Em boa verdade, ainda que factores externos a tenham sempre influenciado, as conturbações económicas do pós-25 de Abril foram, no essencial, novas manifestações da multissecular crise nacional que, fundamentalmente, sempre radicou: na debilidade das estruturas e actividades produtivas e na grande intumescência das classes não produtoras; no domínio das oligarquias mercantis, financeiras, rentistas e usurárias sobre os sectores manufactureiros e empresariais; na persistência de uma mentalidade conservadora, avessa à inovação e ao empreendedorismo; na estreita cumplicidade entre os poderes políticos e económicos; na fraca qualificação do factor trabalho e no seu uso predominantemente extensivo. Portugal viveu sistematicamente na dependência do que veio de fora, fosse em matérias primas, fosse em crédito financeiro.
A Revolução de 25 de Abril de 1974 “nasceu acompanhada da vontade de inventar um outro destino para Portugal”(3). Mas depressa regressaram os males do passado. A adesão à CEE/UE foi vista por muitos sobretudo como uma fonte de dinheiro fácil. Sob o primado do eleitoralismo, do negócio, do compadrio, do enriquecimento fácil, do interesse particular e de outros expedientes, projectou-se segundo lógicas casuísticas e de curto prazo, com a cobertura do poder político a investimentos de necessidade, dimensão e legalidade muitas vezes suspeitas. O resultado traduziu-se no desbaratamento de apoios comunitários, num débil crescimento económico, numa evolução anémica da produtividade e numa tendência para o aumento do desemprego, com incidência especial no de longa duração e no desemprego dos jovens.
Os fundos estruturais, em lugar de serem aplicados no desenvolvimento equilibrado do País e na modernização da economia, alimentaram a recuperação do poder das oligarquias bancária e bolsista, a multiplicação de actividades fraudulentas, o consumismo perdulário e o luxo ostentatório. Abandonou-se boa parte da actividade económica tradicional e pouco se investiu na reorganização empresarial e em novas capacidades produtivas, tendo-se privilegiado a governação mercantil sobre a economia real. A prevalência de lógicas centralistas de planeamento, favoreceu paralelamente a desintegração regional e propiciou a desestruturação das relações territoriais, com reflexos no aumento das assimetrias e no abandono do interior em favor das metrópoles. E tudo perante a passividade de uma boa parte dos cidadãos, mais dada à crítica inconsequente do que ao activismo cívico.

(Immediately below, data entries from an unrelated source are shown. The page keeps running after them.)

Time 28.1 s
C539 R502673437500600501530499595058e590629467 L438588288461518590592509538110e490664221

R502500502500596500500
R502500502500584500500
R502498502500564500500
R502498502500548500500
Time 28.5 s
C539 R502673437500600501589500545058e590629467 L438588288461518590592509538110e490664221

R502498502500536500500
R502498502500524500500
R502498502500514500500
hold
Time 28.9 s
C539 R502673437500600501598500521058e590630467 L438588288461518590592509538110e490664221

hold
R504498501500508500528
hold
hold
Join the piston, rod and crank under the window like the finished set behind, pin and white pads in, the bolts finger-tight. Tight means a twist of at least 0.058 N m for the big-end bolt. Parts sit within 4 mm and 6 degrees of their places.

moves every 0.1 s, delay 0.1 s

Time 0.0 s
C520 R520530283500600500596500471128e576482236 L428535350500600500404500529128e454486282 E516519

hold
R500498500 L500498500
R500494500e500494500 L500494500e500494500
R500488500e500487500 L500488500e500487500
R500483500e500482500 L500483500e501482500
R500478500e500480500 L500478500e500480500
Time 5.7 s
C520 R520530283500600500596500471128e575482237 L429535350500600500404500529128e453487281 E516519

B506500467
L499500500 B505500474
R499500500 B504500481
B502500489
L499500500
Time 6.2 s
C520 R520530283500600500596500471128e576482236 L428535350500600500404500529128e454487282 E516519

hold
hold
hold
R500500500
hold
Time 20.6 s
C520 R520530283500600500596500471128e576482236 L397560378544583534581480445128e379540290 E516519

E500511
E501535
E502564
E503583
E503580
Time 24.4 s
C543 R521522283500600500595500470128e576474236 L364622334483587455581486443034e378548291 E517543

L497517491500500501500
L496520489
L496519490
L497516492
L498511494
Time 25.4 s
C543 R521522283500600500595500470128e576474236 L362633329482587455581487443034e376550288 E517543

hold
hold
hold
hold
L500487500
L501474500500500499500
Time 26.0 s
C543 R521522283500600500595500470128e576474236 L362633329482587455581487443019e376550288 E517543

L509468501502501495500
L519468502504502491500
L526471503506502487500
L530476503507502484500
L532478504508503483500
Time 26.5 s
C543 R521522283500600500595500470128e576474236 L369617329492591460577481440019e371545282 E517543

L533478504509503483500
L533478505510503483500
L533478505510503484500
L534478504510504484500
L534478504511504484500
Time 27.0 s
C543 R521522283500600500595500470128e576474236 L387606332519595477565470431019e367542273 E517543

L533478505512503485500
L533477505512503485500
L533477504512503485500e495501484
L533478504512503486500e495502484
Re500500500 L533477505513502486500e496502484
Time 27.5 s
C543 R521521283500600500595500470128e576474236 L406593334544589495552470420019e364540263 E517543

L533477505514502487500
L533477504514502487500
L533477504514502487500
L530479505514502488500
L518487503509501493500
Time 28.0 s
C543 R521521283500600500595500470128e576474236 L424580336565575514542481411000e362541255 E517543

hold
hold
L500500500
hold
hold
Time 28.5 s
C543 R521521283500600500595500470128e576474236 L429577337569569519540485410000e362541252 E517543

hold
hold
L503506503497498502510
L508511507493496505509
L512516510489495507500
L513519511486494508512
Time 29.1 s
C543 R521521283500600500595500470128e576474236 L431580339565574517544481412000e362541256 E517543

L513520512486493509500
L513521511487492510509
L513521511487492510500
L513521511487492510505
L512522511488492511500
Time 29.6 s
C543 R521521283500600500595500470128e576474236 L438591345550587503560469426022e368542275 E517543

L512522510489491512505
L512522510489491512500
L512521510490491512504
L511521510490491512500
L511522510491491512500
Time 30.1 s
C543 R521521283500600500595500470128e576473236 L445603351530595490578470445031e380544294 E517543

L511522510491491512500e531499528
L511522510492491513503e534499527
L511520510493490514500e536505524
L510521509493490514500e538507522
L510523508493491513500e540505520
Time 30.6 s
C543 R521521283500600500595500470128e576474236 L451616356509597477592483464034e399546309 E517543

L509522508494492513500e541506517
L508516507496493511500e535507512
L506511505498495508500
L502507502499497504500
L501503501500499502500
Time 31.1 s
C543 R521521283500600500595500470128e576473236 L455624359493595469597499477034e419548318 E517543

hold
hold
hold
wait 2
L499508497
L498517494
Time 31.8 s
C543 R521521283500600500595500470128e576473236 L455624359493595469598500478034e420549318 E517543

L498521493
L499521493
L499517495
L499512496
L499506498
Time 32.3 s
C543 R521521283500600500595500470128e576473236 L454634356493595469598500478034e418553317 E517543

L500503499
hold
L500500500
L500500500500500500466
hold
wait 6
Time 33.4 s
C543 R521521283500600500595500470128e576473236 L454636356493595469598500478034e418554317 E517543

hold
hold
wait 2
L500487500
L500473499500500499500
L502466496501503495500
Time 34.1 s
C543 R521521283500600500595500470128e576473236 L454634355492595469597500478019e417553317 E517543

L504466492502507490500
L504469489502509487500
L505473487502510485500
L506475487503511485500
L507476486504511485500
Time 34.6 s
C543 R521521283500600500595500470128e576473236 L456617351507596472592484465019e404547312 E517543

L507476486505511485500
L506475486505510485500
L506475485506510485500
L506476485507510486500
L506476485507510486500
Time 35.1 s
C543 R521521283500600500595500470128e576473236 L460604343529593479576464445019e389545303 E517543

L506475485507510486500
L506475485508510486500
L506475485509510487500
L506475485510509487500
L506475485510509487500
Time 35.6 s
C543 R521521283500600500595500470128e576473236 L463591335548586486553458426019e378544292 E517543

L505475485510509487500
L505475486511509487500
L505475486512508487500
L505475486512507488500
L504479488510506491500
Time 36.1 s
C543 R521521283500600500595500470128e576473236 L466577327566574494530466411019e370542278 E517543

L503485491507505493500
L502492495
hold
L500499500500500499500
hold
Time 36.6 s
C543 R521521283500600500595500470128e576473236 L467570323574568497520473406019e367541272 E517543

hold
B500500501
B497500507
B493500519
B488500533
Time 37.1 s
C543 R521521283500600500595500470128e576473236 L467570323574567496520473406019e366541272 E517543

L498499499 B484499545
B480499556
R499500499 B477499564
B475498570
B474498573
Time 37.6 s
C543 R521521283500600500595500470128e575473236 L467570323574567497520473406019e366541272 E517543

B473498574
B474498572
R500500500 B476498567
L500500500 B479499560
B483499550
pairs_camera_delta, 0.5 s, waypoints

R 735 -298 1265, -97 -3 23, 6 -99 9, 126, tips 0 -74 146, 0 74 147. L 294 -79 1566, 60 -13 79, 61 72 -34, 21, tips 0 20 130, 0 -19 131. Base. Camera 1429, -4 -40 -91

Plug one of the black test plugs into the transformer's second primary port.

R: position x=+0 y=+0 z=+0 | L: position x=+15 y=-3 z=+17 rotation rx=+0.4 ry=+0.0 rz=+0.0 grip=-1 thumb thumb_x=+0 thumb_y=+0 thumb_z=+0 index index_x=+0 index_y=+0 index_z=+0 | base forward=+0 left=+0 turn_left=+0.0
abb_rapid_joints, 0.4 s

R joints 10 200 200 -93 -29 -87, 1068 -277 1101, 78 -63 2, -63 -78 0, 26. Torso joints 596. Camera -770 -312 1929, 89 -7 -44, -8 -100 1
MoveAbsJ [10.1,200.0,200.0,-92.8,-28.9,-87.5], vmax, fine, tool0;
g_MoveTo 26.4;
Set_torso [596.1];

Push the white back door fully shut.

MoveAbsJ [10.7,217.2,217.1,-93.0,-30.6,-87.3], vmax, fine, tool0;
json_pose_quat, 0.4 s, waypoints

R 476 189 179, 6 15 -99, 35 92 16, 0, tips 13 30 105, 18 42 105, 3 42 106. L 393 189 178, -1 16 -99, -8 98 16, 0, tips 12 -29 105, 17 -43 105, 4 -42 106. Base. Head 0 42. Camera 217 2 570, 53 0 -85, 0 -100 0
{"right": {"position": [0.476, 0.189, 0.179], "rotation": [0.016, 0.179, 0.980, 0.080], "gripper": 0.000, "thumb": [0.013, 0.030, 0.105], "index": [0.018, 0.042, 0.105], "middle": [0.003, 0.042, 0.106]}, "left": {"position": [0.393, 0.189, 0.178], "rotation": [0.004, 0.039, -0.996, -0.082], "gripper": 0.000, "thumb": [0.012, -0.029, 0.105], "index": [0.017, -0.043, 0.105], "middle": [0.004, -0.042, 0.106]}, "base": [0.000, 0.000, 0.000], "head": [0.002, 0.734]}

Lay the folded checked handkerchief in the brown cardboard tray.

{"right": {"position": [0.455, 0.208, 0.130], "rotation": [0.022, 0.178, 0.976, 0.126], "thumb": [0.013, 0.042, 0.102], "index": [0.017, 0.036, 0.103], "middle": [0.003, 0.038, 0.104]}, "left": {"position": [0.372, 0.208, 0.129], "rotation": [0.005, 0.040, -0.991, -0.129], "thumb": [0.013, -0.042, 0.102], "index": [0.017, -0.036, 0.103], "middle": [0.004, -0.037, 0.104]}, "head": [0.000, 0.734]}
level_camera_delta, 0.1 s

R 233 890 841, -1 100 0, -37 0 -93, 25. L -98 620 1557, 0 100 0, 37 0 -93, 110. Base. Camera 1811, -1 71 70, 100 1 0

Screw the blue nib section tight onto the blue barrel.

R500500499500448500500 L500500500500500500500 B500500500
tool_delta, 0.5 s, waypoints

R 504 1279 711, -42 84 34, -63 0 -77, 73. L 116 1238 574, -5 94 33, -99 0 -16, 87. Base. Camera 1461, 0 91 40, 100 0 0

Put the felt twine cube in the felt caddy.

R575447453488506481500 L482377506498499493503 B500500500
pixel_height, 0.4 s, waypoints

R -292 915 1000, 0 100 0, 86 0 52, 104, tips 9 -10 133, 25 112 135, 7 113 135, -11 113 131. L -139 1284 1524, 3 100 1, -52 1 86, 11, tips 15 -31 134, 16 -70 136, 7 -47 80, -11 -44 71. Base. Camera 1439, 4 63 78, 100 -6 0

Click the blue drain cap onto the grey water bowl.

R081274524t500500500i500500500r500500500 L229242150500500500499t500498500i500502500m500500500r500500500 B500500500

Por outro lado, a injustiça na distribuição dos rendimentos conduziu a níveis de desigualdade social dos mais elevados da União Europeia,(4) enquanto simultaneamente se multiplicaram os privilégios de uma minoria da população. Portugal voltou a regredir para índices próprios de um país precário, sendo actualmente o 20 º mais pobre entre os 27 Estados-membros da União Europeia: dívida pública superior a 100% do PIB; PIB per capita de aproximadamente apenas 2/3 da média da União Europeia; taxa de desemprego à volta dos 15%, a terceira mais elevada da zona euro; baixa de rendimentos das pessoas da ordem dos 15%; cerca de 25% da população vivendo no limiar da pobreza, se não mesmo no da sobrevivência.
A crise política acompanhou a económica: o espaço público e a distribuição dos altos cargos da administração foram hegemonizados pelos partidos do centro; o modelo democrático, económico e social criado pelos primeiros constituintes foi sucessivamente descaracterizado; o papel da participação dos cidadãos na vida pública e no exercício dos seus direitos fundamentais foi progressivamente desvalorizado. O resultado reflecte-se hoje no descrédito das instituições democráticas, no divórcio entre os eleitores e os eleitos, na falta de esperança no amanhã e na crise ética e moral que vem corroendo a República. O passado volta a ser presente e ameaça o futuro!
A crise nacional, europeia e global
A gravidade da situação nacional decorre, porém, de ser também parte de uma crise europeia dentro de uma outra de dimensão global, em resultado do efeito de contágio entre economias interdependentes e da ofensiva neoliberal do capitalismo financeiro, perante a fragilidade e descoordenação das instituições europeias. Os Estados tornaram-se os credores de ultimo recurso para salvar o sistema bancário e estimular a economia, endividando-se a níveis insustentáveis. Mas logo que começaram a sair da recessão técnica o alvo dos mercados financeiros internacionais deslocou-se para as dívidas soberanas e para as políticas de austeridade.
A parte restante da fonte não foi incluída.